Ouvido na Comissão Parlamentar de Saúde sobre o INEM, a pedido do PSD, Manuel Pizarro disse que chamou a atenção para a necessidade de alterar a resolução do conselho de ministros que define os valores do concurso, para se poder aumentar o valor base, uma vez que o concurso de janeiro “ficou deserto”.
“Estou até curioso para saber quais são as soluções alternativas que vão ser encontradas. Algumas delas, segundo tenho lido, até bastante miríficas”, afirmou.
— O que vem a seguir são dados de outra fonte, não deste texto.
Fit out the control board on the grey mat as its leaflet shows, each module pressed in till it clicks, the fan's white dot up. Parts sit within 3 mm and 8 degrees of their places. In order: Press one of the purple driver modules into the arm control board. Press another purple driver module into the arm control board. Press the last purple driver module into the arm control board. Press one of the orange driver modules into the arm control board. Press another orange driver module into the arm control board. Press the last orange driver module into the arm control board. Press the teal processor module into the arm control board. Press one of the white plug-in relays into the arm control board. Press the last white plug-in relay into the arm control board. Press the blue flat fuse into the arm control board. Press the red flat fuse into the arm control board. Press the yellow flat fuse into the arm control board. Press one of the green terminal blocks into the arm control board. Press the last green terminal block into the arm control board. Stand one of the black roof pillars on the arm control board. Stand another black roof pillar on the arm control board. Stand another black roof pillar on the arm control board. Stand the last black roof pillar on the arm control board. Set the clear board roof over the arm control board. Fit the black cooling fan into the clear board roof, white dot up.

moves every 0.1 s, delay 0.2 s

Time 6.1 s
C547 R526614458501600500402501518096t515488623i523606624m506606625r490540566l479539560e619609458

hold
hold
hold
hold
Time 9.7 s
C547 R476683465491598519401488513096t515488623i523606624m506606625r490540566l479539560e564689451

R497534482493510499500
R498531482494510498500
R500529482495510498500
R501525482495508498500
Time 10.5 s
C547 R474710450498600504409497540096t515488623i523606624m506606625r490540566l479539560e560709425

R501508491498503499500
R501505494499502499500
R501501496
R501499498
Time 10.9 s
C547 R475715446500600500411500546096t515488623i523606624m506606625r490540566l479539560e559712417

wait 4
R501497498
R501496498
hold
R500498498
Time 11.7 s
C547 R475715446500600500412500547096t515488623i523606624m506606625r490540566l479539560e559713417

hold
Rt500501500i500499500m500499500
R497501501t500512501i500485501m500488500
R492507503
O ex-governante disse que nas consultas efetuadas ao mercado, o Governo e o INEM estavam convencidos de que o aumento (+60% do valor) que já tinha sido autorizado “era suficiente” para encontrar alguma empresa, mas que o resultado do concurso de janeiro mostrou o contrário.
“Não havendo decisão até final de junho [quando terminou o anterior contrato], o doutor Luis Meira [ex-presidente do INEM] decidiu pelo ajuste direto“, afirmou o responsável, recordando a posição do Tribunal de Contas sobre esta decisão.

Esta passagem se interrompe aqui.